Le nouveau ministre fut d'abord admirable d'énergie. Il parvint à faire voter, par une petite majorité, l'ensemble du projet.
Vint ensuite la période des amendements.
Un beau jour, Hellborn déclara au prince que, toute réflexion faite, le cens électoral avait été fixé beaucoup trop bas dans le projet primitif. Il proposait de l'élever à vingt-cinq florins. Il n'en parlait pas moins de justice, de liberté, d'égalité. Mais Hermann eut l'impression que ces mots, dont l'avocat avait vécu, auxquels il devait sa fortune et sa renommée, il les prononçait sans les sentir, peut-être sans les comprendre, et que ses croyances politiques étaient pour lui ce que sont les croyances religieuses pour beaucoup de gens du monde. Et la constatation de cette hypocrisie, aussi vile et plus funeste que l'autre, lui fut pénible.
Une autre fois, Hellborn expliqua au prince qu'on risque de tout perdre en voulant tout gagner, que les grands changements ne se font pas si vite; enfin, qu'il était d'avis que le tiers au moins de la Chambre des représentants fût nommé par le roi. Et, dans le cours de l'entretien, il affectait des airs d'homme supérieur, disait en souriant qu'il y a des injustices inévitables, qu'il faut bien en prendre son parti, que le peuple est un enfant incapable de se gouverner lui-même, qu'il suffit de l'amuser par des promesses, que d'ailleurs «tout cela durera bien autant que nous…» De ce jour, Hermann prit son ministre en horreur, profondément scandalisé d'entendre traiter, avec cette légèreté, par ce bourgeois repu, des questions où lui, prince, il mettait toute son âme.

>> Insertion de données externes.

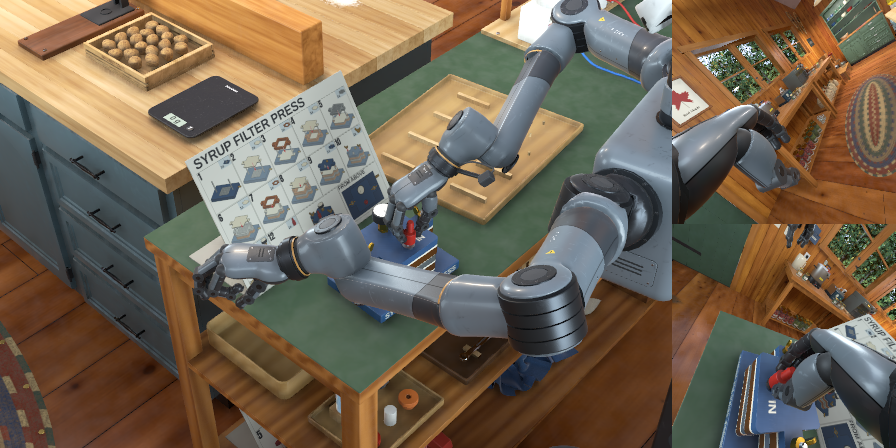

Ainsi, de jour en jour, Hellborn lâchait pied devant l'assemblée, accordait amendements sur amendements, ne laissait presque rien subsister du projet qu'il avait mission de soutenir. Et, cependant, il s'épanouissait de satisfaction dans son nouvel état, menait joyeuse vie, soupait beaucoup, avait pour maîtresse une comédienne «en vue».
Une vieille histoire, et fort banale.
Ce qui avait commencé la conversion de l'avocat démocrate, c'étaient les poignées de main des couloirs, la bonne grâce et presque la camaraderie des gentilshommes chefs de la droite, qu'il n'aurait jamais crus «si bons garçons». Toutefois, il avait eu, comme j'ai dit, des débuts énergiques; le parti conservateur s'était senti perdu, avait craint, s'il résistait, la dissolution de l'Assemblée et l'octroi direct d'une charte par le prince Hermann.

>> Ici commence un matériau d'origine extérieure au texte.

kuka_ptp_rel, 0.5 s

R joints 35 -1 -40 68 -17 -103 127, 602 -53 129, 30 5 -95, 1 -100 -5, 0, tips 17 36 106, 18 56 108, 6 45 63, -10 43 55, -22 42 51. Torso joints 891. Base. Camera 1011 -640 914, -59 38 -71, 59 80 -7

C'est alors qu'Hellborn avait reçu une invitation de la comtesse de Moellnitz, une des femmes les plus élégantes et les plus spirituelles de l'aristocratie de Marbourg.
Elle avait dit à son mari: «Laissez-moi faire.» Moellnitz la laissa faire jusqu'au bout.

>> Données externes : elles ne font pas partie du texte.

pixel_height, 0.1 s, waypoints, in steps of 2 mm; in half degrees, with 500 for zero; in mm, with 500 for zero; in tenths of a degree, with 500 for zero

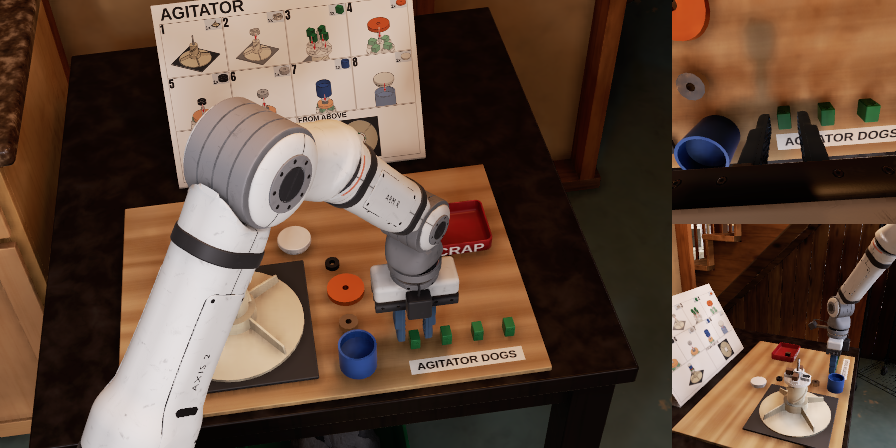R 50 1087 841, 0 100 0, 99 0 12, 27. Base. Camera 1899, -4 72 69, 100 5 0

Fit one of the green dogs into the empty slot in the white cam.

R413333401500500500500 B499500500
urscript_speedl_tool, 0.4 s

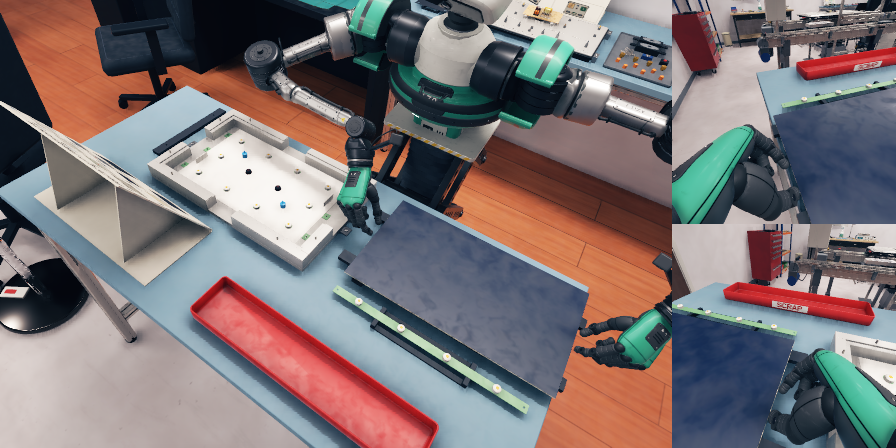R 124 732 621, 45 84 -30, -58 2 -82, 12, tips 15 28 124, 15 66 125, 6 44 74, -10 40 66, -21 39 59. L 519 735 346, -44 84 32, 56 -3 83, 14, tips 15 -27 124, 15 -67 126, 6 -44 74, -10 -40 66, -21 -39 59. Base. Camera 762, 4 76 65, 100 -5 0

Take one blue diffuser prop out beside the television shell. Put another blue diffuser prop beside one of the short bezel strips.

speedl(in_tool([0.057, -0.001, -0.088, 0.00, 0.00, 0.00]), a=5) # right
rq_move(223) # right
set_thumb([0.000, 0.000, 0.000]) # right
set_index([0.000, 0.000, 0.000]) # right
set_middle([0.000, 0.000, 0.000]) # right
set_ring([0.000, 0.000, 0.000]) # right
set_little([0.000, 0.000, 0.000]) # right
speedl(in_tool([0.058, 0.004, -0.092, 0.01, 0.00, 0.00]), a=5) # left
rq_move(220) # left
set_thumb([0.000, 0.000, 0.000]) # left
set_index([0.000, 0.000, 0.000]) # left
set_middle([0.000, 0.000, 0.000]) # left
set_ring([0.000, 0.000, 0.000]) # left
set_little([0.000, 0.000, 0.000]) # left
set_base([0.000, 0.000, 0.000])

Hellborn devint un des assidus de la maison. Il éprouvait une joie indicible à se frotter à toute la noblesse du royaume. Il appelait le comte «son cher ami».
Certain soir qu'il parlait de près, de tout près, à la comtesse dans le petit salon où elle se tenait d'ordinaire, il vit, par la glace sans tain, Moellnitz entrer dans le grand salon, le traverser, hésiter un instant et sortir d'un air indifférent.
Il fut persuadé que le comte ne les avait point aperçus. Car, de le soupçonner de complaisance, cela eût été pleinement absurde. Moellnitz était un parfait honnête homme et d'une bravoure éprouvée.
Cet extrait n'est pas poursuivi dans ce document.